午前9時、いよいよハイキングのスタートです。高尾599ミュージアムを出発し、清滝駅前へ。ケーブルカーで山の中腹へと上がり、そこから4号路へと進みます。新緑がまぶしい木々の間を、心地よいペースでゆっくりと歩き進めます。

参加して感じた「蘇る」ような感覚
実際に高尾山の豊かな自然の中で歩を進めるうちに、まさに「心身の再生」を実感する瞬間がありました。参加者の方々からは、以下のような具体的な体感が語られています。

- 「周りの参加者の方々との心地よい距離感を保ちながら歩けたことで、自分にとって多くの気づきがありました」。

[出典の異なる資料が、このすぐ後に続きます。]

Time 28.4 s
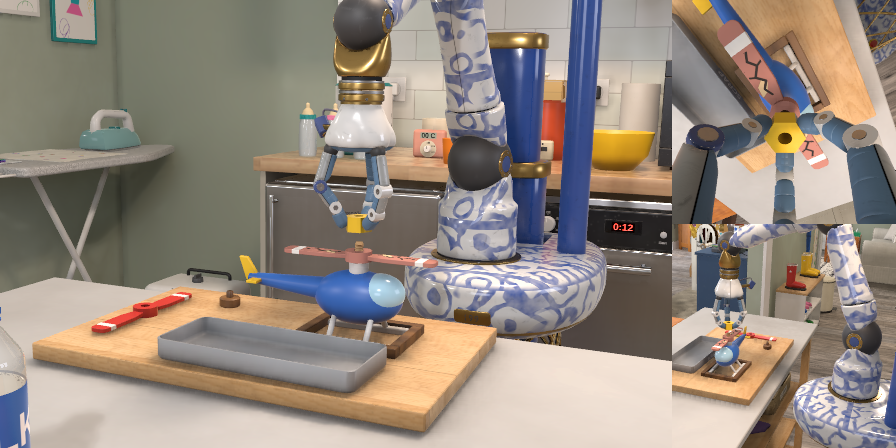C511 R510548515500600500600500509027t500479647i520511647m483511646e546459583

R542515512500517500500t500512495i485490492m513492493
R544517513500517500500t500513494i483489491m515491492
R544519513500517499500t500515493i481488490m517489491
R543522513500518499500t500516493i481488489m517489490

- 「特に印象的だったのは、道中すれ違う人々が自然と『こんにちは』と挨拶を交わしてくれることです。こうした非日常のコミュニケーションが、心をとても温かくしてくれました。4号路はまるで、周りにエネルギーを発するような、明るいコミュニティイベントのような雰囲気がありましたね」。

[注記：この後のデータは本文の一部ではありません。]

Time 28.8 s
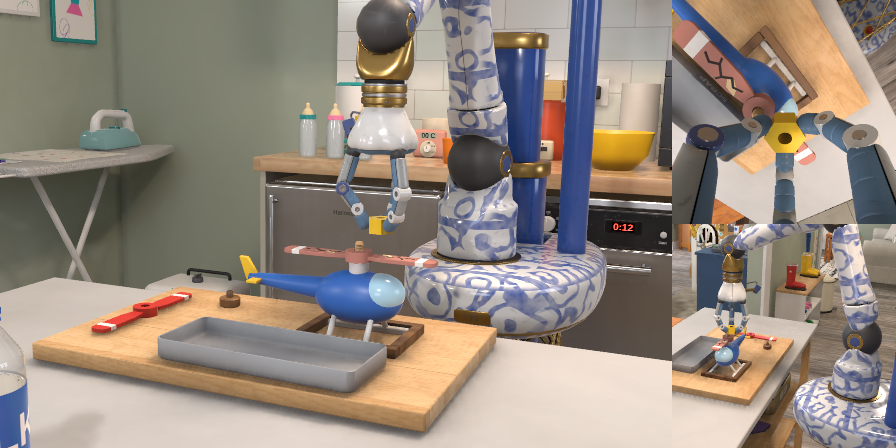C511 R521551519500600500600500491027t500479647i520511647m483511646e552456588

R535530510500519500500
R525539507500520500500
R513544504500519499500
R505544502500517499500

- 「一方で、以前体験した6号路のように、沢が流れるような少し険しい道では、すれ違う人が少ない分、自分自身と向き合う静かな時間が流れます。途中から足元に集中するようになり、心地よい静寂の中で心や体の状態が整理されていくようでした」。 このように、コースによって異なる体験ができるのも高尾山の魅力だと感じました。
- 「ガイドの方々が植物の知識や豆知識をとても楽しそうに説明してくださるため、私たち参加者も新たな発見や学びを得ることができ、より一層ハイキングが豊かな時間となりました」。

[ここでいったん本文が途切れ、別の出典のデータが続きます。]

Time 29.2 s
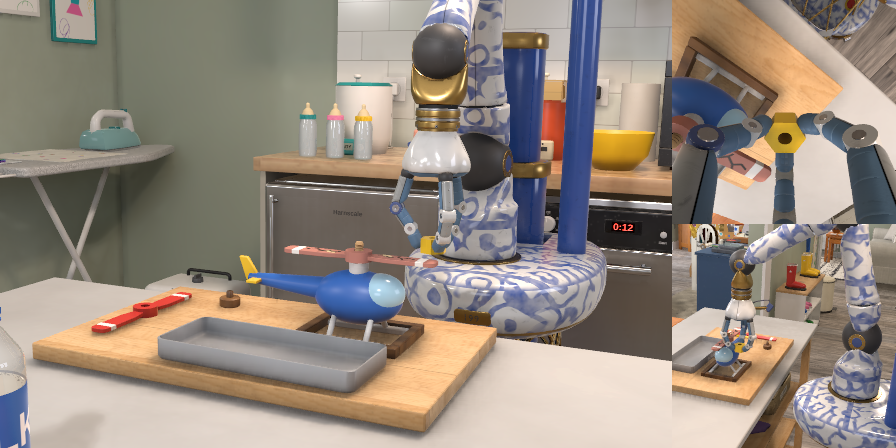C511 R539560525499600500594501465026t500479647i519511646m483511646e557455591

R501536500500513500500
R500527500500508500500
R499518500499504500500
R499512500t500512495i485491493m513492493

- 「参加者の皆さんと語らいながら自然の中で過ごすことで、心身ともに深くリフレッシュできた特別な体験になりました」。
- 「心地よいペースで歩くうちに気分が晴れ、自然の中で視野が広がり、新しい世界が見えてきた気がします」。

澄み切った空気の中で、鳥のさえずりを聞き、木々の揺れる音に耳を傾ける。足元には苔むした岩や、可憐な山野草が顔をのぞかせます。都心からわずかな時間で、これほどまでに五感を刺激され、心が解き放たれる場所があることに改めて感動しました。まさに、日々の喧騒で凝り固まった心身が、高尾山の自然の力で徐々にほぐれていくのを感じられました。山頂への道のりでは、薬王院の歴史と文化に触れる機会もあり、心身の健康だけでなく、精神的な豊かさも得られる特別な体験でした。

地域創生を担う東京山側DMCのビジョン
この高尾山ハイキング例会を主催する株式会社東京山側DMCは、「地域資源の最大化と豊かな社会創造」をミッションに掲げ、日本の豊かな自然や文化を活用したプログラム開発を通じて、地域との協力関係を強化し地域課題解決に向けた活動をサポートしています。 彼らは、以下の事業を軸に、地域社会の課題解決や地域創生を促進しています。
- 探究型自然体験学習スクール事業
- アドベンチャートラベル事業
- マチヅクリ事業(地域創生コンサルティング)
- ウェルネス事業(企業研修、ヘルスツーリズム)
この高尾山ハイキング例会は、まさに彼らが推進する「ウェルネス事業」の一環であり、高尾山という地域資源を最大限に活用し、訪れる人々の心身の健康増進に貢献すると同時に、地域全体の活性化に繋がる重要な取り組みと言えるでしょう。主催者からは、「20代、30代の若い女性の参加が増えてきているのがとても嬉しい。ヘルスツーリズムやガイドに興味を持ち、自身もガイドになりたいと思ってもらえるような場になりつつある」という声も聞かれました。 これは、従来のヘルスツーリズムの概念を変え、より幅広い層に高尾山の魅力を発信していくという、東京山側DMCの意欲的なビジョンを示しています。ヘルスツーリズムの新たなモデルを築き、高尾山が「東京山側」の地域創生事業における中核拠点となる未来を予感させるイベントでした。
高尾山ウェルネスハイキング 開催概要
- 日時: 2025年9月15日(月・祝) 集合時間 8:30 / 終了時間 11:30予定
- 集合場所: 高尾599ミュージアム1階
- スケジュール:
- 08:00 〜 08:30 受付
- 08:30 〜 09:00 オリエンテーション、ストレッチ&アクティビティ
- 09:00 〜 11:30 ハイキング
- 参加費: 1,000円/1人(当日現金払い)
- ※食事代とケーブル・リフト代(利用される場合)は、各自負担
- 参加資格: 高尾山ハイキングに支障のない健康な方、16歳以上の男女
- 主催: 株式会社東京山側DMC
- お問い合わせ:info@fwness.com
高尾山でのこのウェルネスハイキングは、私たちに「心身の再生」という特別な体験をもたらしてくれるだけでなく、地域資源を活用した持続可能な地域創生の姿を示してくれました。今後もこのような取り組みが、高尾山、ひいては「東京山側」エリアの魅力を高め、より多くの人々を惹きつけることでしょう。